Sono una ragazza di 22, appena laureata. Ho deciso di scrivere in questo forum poiché la situazione a casa è diventata ingestibile.
I miei genitori sono separati da quando avevo un anno e dopo 3-4 anni si sono sposati entrambi con altri e hanno avuto altri figli. Io sono andata a vivere con mia madre e il compagno anche se comunque abitiamo nello stesso appartamento con i miei nonni, quindi si può dire che la maggior parte del tempo lo passo da loro.
I rapporti con mio padre sono discreti, è stato presente tutto sommato, tranne per qualche problema avuto con la moglie con la quale ci odiamo ( poiché spesso mi ha fatto molti dispetti anche infantili per gelosia verso mio padre).
I rapporti con mia madre invece sono sempre strati conflittuali. A volte rispondo alle sue provocazioni e litighiamo molto. Mi disprezza sempre e tende ad elogiare gli altri. Qualsiasi cosa faccia fa schifo. Io e lei non abbiamo mai parlato di quasi nulla, non è affettuosa, mai visto un film insieme ecc. Ultimamente abbiamo avuto una discussione in cui mi ha offesa e le cose peggiorano perché spesso i miei nonni mi difendono e lei se la prende di più con me. A volte traspare proprio odio nei miei confronti e mi sento trattata diversamente dai miei fratelli, figli dell' attuale compagno. Ci tengo a precisare che con i miei fratelli e il suo compagno vado d'accordo, l'unico problema è lei.

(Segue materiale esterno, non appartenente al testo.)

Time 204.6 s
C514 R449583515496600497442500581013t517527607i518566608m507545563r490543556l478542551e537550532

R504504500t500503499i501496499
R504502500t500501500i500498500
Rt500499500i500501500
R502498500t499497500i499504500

Passo il tempo o nella mia stanza o con i miei nonni. Prima non me la sentivo, perché essendo una studentessa fuori sede, stavo spesso nella casa all'università.

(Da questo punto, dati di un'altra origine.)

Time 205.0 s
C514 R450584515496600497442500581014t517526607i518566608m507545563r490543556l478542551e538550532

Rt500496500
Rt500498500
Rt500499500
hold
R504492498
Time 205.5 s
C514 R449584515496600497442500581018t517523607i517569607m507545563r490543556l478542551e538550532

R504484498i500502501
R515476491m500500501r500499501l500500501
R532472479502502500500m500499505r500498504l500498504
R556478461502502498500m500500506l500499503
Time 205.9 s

Fatto sta che a casa non ci voglio più stare. Mi sento sola... come se non fosse casa mia e come se non avessi nessuno o semplicemente come se mi mancasse una famiglia.
Sono andata anche a stare per 10 giorni da mia zia per questa situazione. Dai miei nonni non posso trasferirmi perché lei è sempre lì. Da mio padre non mi sembra il caso con la moglie.
Mi chiedo se in questi casi sarebbe più utile un consulto psicologico o se semplicemente la soluzione sarebbe andare ad abitare da sola altrove.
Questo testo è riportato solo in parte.